Backcountry banking is starting to replace the honor system in some national forests. On New Mexico's Cibola National Forest, rangers rarely ticket people $50 when their cars don't display a daily or annual pass, yet many hikers never drop $3 into a box to wander the east side of the Sandia Mountains, reports the Albuquerque Tribune. So forest officials are thinking about placing ATMs at an "informational pullout" to make billing - and collecting - easier. "We don't like giving tickets," explained Cibola Forest spokeswoman Karen Carter.
A dubious tires-to-tomatoes plan for eastern Colorado finally fell flat. "It's a relief," said Delmer Manyik, who lives next to the site of a proposed greenhouse that would have been heated by burning tires. Since El Paso County commissioners granted RipeTouch promoters a permit two years ago, neighbors have feared an onslaught of fumes and smoke. Recently, the county refused to extend the permit after the company failed to clean up its 200-acre site, reports the Colorado Springs Independent. But RipeTouch isn't going anywhere soon. Some 1.2 million tires are now strewn on the property, creating a fire hazard. Last month, lightning struck a manmade mountain of 7 million tires in the San Joaquin Valley of California, sending black smoke some 3,000 feet in the air and sprinkling soot for miles, reports the Los Angeles Times.
Volunteers turning out for California's annual Coastal Cleanup vie for finding the weirdest objects by the shore, reports the Contra Costa Times. Among 251 tons of trash and nearly 21 tons of recyclables recovered last month were these oddities: a bottled love letter, a carved pumpkin full of eggs, false teeth, and, all the way from San Antonio, Texas, a gravestone. The gravestone took the $500 prize for most unusual throwaway.

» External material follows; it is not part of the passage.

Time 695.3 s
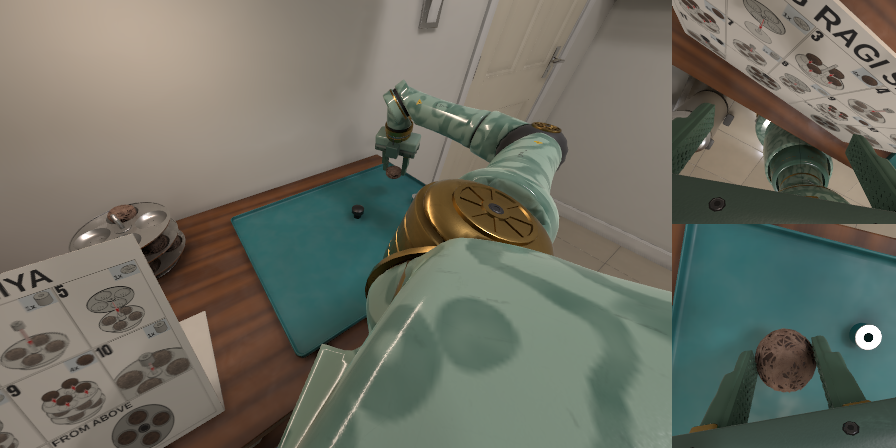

There was something about tents that a grizzly bear in Yellowstone National Park found not to his liking. So the 3-year-old bear, dubbed Kelty after a tent brand, squashed, ripped or bounced on eight or perhaps nine tents, reports Associated Press. Kelty's MO had been breaking up tents empty of people. But one night the 180-pound animal pawed and sniffed at several occupied tents in a remote part of the park. Noise from the visiting grizzly roused one camper, who yelled to scare the bear away and then climbed a tree for safety. Sure enough, Kelty returned and "jumped on the tent, breaking the poles and tearing holes in the tent and ground tarp." He eluded capture until park rangers baited him with something he couldn't resist - a tent that was really a trap. Kelty, grown far too familiar with people, was scheduled to be killed because no suitable home could be found. At the last minute a wildlife shelter in Southern California, Wildlife Way Station at Sylmar, agreed to accept him.
Computer jockeys on the Internet keep coining new words:
Ohnosecond: That miniscule fraction of time in which you realize you've just made a big mistake;
Blamestorming: Sitting around in a group discussing why something failed, and who was really responsible;
Dancing Baloney: Little animated figures done by computer that serve simply to impress as in, "This page is kinda dull. Maybe a little dancing baloney will help."
Generica: Features of the American landscape that are exactly the same no matter where one is. "We were so lost in generica, I forgot what town we were in."